30 May 2019
Alternative versions to

"Solids-free Sewer"

Solids-free Sewer

Author/Compiled by
Eawag (Swiss Federal Institute of Aquatic Science and Technology)
Beat Stauffer (seecon international gmbh)
Dorothee Spuhler (seecon international gmbh)

Executive Summary

A solids-free sewer is a network of small-diameter pipes that transports pre-treated and solids-free wastewater (such as septic tank or biogas settler effluent) to a treatment facility for further treatment or to a discharge point. As solids are removed, the diameter of the sewers can be much smaller than for conventional sewers . It can be installed at a shallow depth and does not require a minimum wastewater flow or slope to function. Thus, significant lower construction costs are required than for conventional sewers. Solids-free sewers can be built for new areas or where soil infiltration of septic tanks effluents (e.g. via leach fields) is not appropriate anymore (i.e. densely populated areas, clogging of sub-surface). Although solids-free sewers require a constant supply of water, less water is needed compared to conventional sewers because self-cleansing velocities are not required.

Advantages
Does not require a minimum gradient or flow velocity
Can be used where water supply is limited
Can be built and repaired with locally available materials
Lower capital costs than conventional gravity sewers; low operating costs
Construction can provide short-term employment to local labourers
Can be extended as a community grows
Greywater can be managed concurrently
Appropriate for densely populated areas with sensitive groundwater or no space for a soak pit or leaching field
Disadvantages
Space for interceptors is required
Interceptors require regular desludging to prevent clogging
Requires training and acceptance to be used correctly
Requires repairs and removals of blockages more frequently than a conventional gravity sewer
Requires expert design and construction
Leakages pose a risk of wastewater exfiltration and groundwater infiltration and are difficult to identify
Effluent and sludge (from interceptors) requires secondary treatment and/or appropriate discharge
In Out

Blackwater, Greywater, Brownwater, Urine or Yellowwater, Non-biodegradable Wastewater

Blackwater, Non-biodegradable Wastewater

Introduction

Factsheet Block Body

Solids-free sewer systems are similar to conventional sewer systems, with the difference that the wastewater is pre-settled and solids removed. Solids-free sewers are also referred to as settled, small-bore, small-diameter, variable-grade gravity, or septic tank effluent gravity sewers. A precondition for solids-free sewers is efficient primary treatment at the household level.

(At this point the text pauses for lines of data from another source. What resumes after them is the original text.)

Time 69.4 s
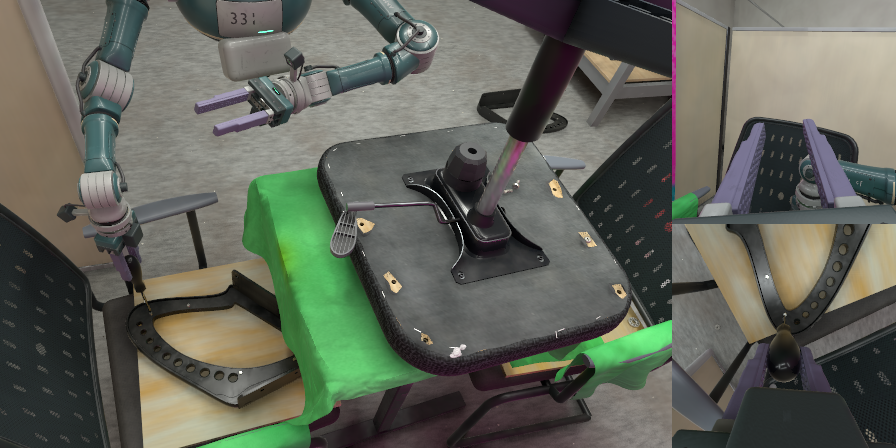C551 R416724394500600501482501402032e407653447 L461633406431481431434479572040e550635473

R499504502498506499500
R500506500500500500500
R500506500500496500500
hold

An interceptor, typically a single-chamber Septic Tank , biogas settler or anaerobic baffled reactor) , captures settleable particles that could clog small pipes. The solids interceptor also functions to attenuate peak discharges. Solids-free sewers bring the pretreated wastewater to a further treatment (e.g. free-surface or horizontal and vertical subsurface flow wetlands, waste stabilisation ponds, etc.) or to a discharge point connected to another sewer system.

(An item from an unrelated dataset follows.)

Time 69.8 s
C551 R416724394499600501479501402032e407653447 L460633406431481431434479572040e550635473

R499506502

Because there is little risk of depositions and clogging, solids-free sewers do not have to be self-cleansing, i.e., no minimum flow velocity or tractive tension (see also vacuum sewers or pressurised sewers) is needed. They require few inspection points, can have inflective gradients (i.e., negative slopes) and follow the topography. Due to the simplified design, solids-free sewers can be built cheaper. Nevertheless, expert design and construction supervision is essential and repairs and removal of blockages may be required more frequently than for a conventional gravity sewer.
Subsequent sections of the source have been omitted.